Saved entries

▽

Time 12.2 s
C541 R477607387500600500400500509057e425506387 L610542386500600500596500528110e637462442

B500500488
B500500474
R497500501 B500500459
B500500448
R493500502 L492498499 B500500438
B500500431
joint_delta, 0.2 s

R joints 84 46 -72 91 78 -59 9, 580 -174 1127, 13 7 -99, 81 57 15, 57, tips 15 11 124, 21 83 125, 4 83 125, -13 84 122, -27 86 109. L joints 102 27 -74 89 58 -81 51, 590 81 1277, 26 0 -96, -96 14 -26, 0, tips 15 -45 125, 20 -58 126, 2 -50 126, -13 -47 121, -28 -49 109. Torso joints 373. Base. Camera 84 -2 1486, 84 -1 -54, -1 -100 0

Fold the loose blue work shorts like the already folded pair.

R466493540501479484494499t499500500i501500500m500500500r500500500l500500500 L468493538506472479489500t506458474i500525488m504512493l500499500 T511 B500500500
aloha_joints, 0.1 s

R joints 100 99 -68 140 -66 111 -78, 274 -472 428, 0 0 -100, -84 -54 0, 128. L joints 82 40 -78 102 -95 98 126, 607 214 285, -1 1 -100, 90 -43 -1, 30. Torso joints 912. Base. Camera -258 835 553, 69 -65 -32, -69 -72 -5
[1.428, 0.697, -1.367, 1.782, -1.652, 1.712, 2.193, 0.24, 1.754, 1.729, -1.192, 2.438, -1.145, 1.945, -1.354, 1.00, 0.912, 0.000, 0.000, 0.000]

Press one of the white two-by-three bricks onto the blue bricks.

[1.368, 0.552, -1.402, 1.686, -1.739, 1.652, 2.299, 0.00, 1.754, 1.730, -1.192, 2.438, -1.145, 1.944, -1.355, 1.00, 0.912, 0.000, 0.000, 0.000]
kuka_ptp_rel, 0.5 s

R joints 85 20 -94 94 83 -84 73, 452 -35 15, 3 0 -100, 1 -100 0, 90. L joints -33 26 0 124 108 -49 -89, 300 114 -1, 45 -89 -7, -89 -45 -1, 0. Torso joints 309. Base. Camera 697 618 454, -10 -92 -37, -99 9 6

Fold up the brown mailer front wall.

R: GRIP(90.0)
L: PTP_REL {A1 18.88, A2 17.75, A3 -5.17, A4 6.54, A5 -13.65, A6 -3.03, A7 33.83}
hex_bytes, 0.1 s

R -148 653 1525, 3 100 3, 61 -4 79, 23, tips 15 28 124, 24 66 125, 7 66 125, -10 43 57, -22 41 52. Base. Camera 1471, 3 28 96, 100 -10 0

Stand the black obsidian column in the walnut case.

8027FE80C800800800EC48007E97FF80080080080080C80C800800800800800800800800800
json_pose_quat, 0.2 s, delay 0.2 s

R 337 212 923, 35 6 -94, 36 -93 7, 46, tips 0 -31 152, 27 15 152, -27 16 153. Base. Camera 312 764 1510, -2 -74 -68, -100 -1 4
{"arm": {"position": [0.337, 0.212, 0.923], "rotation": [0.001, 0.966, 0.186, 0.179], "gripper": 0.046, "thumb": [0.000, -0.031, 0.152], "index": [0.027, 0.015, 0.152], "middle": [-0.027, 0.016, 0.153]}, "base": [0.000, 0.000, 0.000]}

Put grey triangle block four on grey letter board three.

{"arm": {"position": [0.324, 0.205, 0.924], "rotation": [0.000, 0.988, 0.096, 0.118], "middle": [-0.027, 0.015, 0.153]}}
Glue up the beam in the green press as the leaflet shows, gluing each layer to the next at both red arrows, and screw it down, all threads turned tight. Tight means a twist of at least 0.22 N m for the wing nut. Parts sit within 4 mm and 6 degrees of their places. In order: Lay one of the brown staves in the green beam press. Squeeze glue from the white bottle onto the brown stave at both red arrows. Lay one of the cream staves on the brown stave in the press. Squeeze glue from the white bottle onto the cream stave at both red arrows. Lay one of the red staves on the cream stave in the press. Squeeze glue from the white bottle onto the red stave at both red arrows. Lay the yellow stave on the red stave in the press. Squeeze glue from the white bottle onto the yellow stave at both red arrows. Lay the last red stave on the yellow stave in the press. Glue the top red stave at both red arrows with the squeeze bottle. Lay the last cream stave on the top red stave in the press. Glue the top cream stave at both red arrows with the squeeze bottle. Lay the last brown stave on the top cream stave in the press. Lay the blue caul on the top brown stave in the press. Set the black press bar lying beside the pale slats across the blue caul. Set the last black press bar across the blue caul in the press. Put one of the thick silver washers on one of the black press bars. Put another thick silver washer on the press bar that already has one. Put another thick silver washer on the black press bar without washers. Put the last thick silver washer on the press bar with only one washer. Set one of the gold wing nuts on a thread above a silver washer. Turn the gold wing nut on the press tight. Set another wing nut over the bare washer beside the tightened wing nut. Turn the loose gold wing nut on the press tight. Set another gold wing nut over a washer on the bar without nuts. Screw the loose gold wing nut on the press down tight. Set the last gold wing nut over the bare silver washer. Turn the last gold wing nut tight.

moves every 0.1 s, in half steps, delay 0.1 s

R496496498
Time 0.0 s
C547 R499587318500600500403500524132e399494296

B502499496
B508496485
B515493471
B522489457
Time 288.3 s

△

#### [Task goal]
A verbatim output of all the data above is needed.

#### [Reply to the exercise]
Time 12.2 s
C541 R477607387500600500400500509057e425506387 L610542386500600500596500528110e637462442

B500500488
B500500474
R497500501 B500500459
B500500448
R493500502 L492498499 B500500438
B500500431
joint_delta, 0.2 s

R joints 84 46 -72 91 78 -59 9, 580 -174 1127, 13 7 -99, 81 57 15, 57, tips 15 11 124, 21 83 125, 4 83 125, -13 84 122, -27 86 109. L joints 102 27 -74 89 58 -81 51, 590 81 1277, 26 0 -96, -96 14 -26, 0, tips 15 -45 125, 20 -58 126, 2 -50 126, -13 -47 121, -28 -49 109. Torso joints 373. Base. Camera 84 -2 1486, 84 -1 -54, -1 -100 0

Fold the loose blue work shorts like the already folded pair.

R466493540501479484494499t499500500i501500500m500500500r500500500l500500500 L468493538506472479489500t506458474i500525488m504512493l500499500 T511 B500500500
aloha_joints, 0.1 s

R joints 100 99 -68 140 -66 111 -78, 274 -472 428, 0 0 -100, -84 -54 0, 128. L joints 82 40 -78 102 -95 98 126, 607 214 285, -1 1 -100, 90 -43 -1, 30. Torso joints 912. Base. Camera -258 835 553, 69 -65 -32, -69 -72 -5
[1.428, 0.697, -1.367, 1.782, -1.652, 1.712, 2.193, 0.24, 1.754, 1.729, -1.192, 2.438, -1.145, 1.945, -1.354, 1.00, 0.912, 0.000, 0.000, 0.000]

Press one of the white two-by-three bricks onto the blue bricks.

[1.368, 0.552, -1.402, 1.686, -1.739, 1.652, 2.299, 0.00, 1.754, 1.730, -1.192, 2.438, -1.145, 1.944, -1.355, 1.00, 0.912, 0.000, 0.000, 0.000]
kuka_ptp_rel, 0.5 s

R joints 85 20 -94 94 83 -84 73, 452 -35 15, 3 0 -100, 1 -100 0, 90. L joints -33 26 0 124 108 -49 -89, 300 114 -1, 45 -89 -7, -89 -45 -1, 0. Torso joints 309. Base. Camera 697 618 454, -10 -92 -37, -99 9 6

Fold up the brown mailer front wall.

R: GRIP(90.0)
L: PTP_REL {A1 18.88, A2 17.75, A3 -5.17, A4 6.54, A5 -13.65, A6 -3.03, A7 33.83}
hex_bytes, 0.1 s

R -148 653 1525, 3 100 3, 61 -4 79, 23, tips 15 28 124, 24 66 125, 7 66 125, -10 43 57, -22 41 52. Base. Camera 1471, 3 28 96, 100 -10 0

Stand the black obsidian column in the walnut case.

8027FE80C800800800EC48007E97FF80080080080080C80C800800800800800800800800800
json_pose_quat, 0.2 s, delay 0.2 s

R 337 212 923, 35 6 -94, 36 -93 7, 46, tips 0 -31 152, 27 15 152, -27 16 153. Base. Camera 312 764 1510, -2 -74 -68, -100 -1 4
{"arm": {"position": [0.337, 0.212, 0.923], "rotation": [0.001, 0.966, 0.186, 0.179], "gripper": 0.046, "thumb": [0.000, -0.031, 0.152], "index": [0.027, 0.015, 0.152], "middle": [-0.027, 0.016, 0.153]}, "base": [0.000, 0.000, 0.000]}

Put grey triangle block four on grey letter board three.

{"arm": {"position": [0.324, 0.205, 0.924], "rotation": [0.000, 0.988, 0.096, 0.118], "middle": [-0.027, 0.015, 0.153]}}
Glue up the beam in the green press as the leaflet shows, gluing each layer to the next at both red arrows, and screw it down, all threads turned tight. Tight means a twist of at least 0.22 N m for the wing nut. Parts sit within 4 mm and 6 degrees of their places. In order: Lay one of the brown staves in the green beam press. Squeeze glue from the white bottle onto the brown stave at both red arrows. Lay one of the cream staves on the brown stave in the press. Squeeze glue from the white bottle onto the cream stave at both red arrows. Lay one of the red staves on the cream stave in the press. Squeeze glue from the white bottle onto the red stave at both red arrows. Lay the yellow stave on the red stave in the press. Squeeze glue from the white bottle onto the yellow stave at both red arrows. Lay the last red stave on the yellow stave in the press. Glue the top red stave at both red arrows with the squeeze bottle. Lay the last cream stave on the top red stave in the press. Glue the top cream stave at both red arrows with the squeeze bottle. Lay the last brown stave on the top cream stave in the press. Lay the blue caul on the top brown stave in the press. Set the black press bar lying beside the pale slats across the blue caul. Set the last black press bar across the blue caul in the press. Put one of the thick silver washers on one of the black press bars. Put another thick silver washer on the press bar that already has one. Put another thick silver washer on the black press bar without washers. Put the last thick silver washer on the press bar with only one washer. Set one of the gold wing nuts on a thread above a silver washer. Turn the gold wing nut on the press tight. Set another wing nut over the bare washer beside the tightened wing nut. Turn the loose gold wing nut on the press tight. Set another gold wing nut over a washer on the bar without nuts. Screw the loose gold wing nut on the press down tight. Set the last gold wing nut over the bare silver washer. Turn the last gold wing nut tight.

moves every 0.1 s, in half steps, delay 0.1 s

R496496498
Time 0.0 s
C547 R499587318500600500403500524132e399494296

B502499496
B508496485
B515493471
B522489457
Time 288.3 s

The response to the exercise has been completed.